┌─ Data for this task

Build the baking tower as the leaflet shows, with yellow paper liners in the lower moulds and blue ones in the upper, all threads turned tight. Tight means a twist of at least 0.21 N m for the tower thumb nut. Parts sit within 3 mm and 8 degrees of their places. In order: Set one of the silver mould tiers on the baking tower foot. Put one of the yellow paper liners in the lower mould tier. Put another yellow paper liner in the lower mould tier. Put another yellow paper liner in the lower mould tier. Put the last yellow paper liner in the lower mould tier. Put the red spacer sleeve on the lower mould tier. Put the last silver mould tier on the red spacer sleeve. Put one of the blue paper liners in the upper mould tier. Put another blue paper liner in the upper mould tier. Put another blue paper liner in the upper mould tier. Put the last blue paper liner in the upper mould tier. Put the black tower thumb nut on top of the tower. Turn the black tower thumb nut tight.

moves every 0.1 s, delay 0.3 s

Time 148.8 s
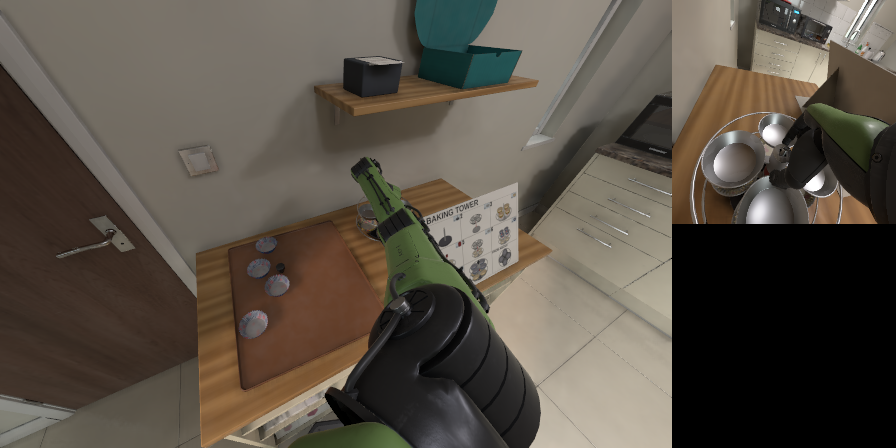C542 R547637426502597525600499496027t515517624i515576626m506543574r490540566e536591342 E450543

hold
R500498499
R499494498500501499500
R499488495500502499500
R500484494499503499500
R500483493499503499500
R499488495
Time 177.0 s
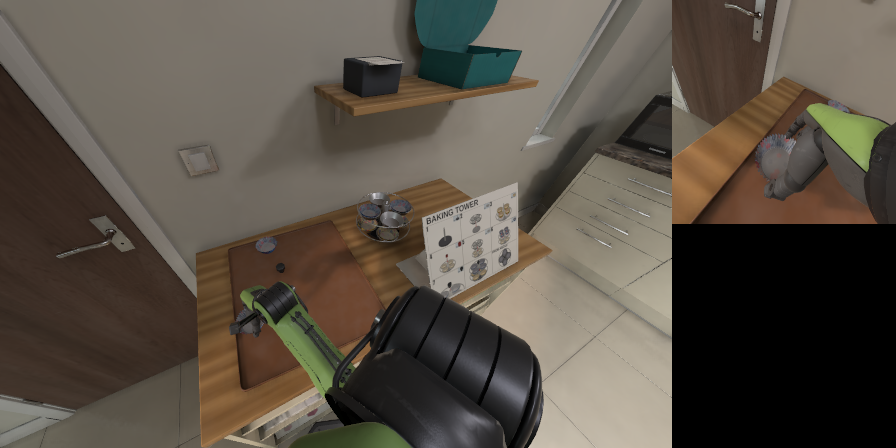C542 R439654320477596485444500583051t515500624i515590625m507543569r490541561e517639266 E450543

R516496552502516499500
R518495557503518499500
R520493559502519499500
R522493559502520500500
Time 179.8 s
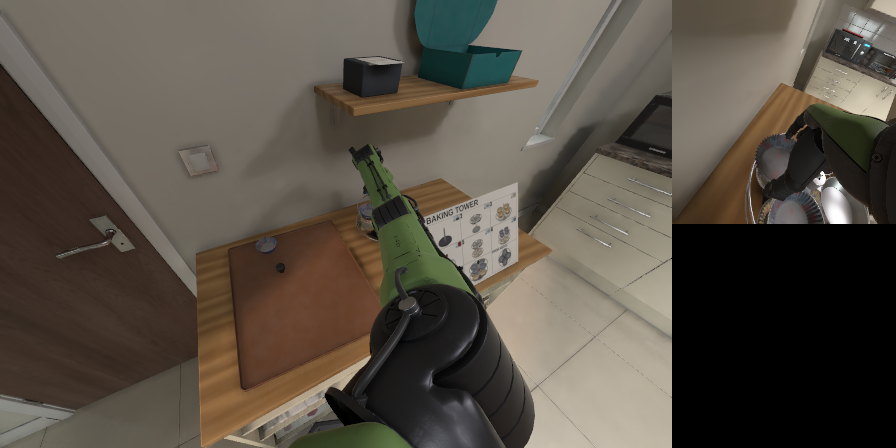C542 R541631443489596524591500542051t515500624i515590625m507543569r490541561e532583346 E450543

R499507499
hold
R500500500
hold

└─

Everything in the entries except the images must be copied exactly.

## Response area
Build the baking tower as the leaflet shows, with yellow paper liners in the lower moulds and blue ones in the upper, all threads turned tight. Tight means a twist of at least 0.21 N m for the tower thumb nut. Parts sit within 3 mm and 8 degrees of their places. In order: Set one of the silver mould tiers on the baking tower foot. Put one of the yellow paper liners in the lower mould tier. Put another yellow paper liner in the lower mould tier. Put another yellow paper liner in the lower mould tier. Put the last yellow paper liner in the lower mould tier. Put the red spacer sleeve on the lower mould tier. Put the last silver mould tier on the red spacer sleeve. Put one of the blue paper liners in the upper mould tier. Put another blue paper liner in the upper mould tier. Put another blue paper liner in the upper mould tier. Put the last blue paper liner in the upper mould tier. Put the black tower thumb nut on top of the tower. Turn the black tower thumb nut tight.

moves every 0.1 s, delay 0.3 s

Time 148.8 s
C542 R547637426502597525600499496027t515517624i515576626m506543574r490540566e536591342 E450543

hold
R500498499
R499494498500501499500
R499488495500502499500
R500484494499503499500
R500483493499503499500
R499488495
Time 177.0 s
C542 R439654320477596485444500583051t515500624i515590625m507543569r490541561e517639266 E450543

R516496552502516499500
R518495557503518499500
R520493559502519499500
R522493559502520500500
Time 179.8 s
C542 R541631443489596524591500542051t515500624i515590625m507543569r490541561e532583346 E450543

R499507499
hold
R500500500
hold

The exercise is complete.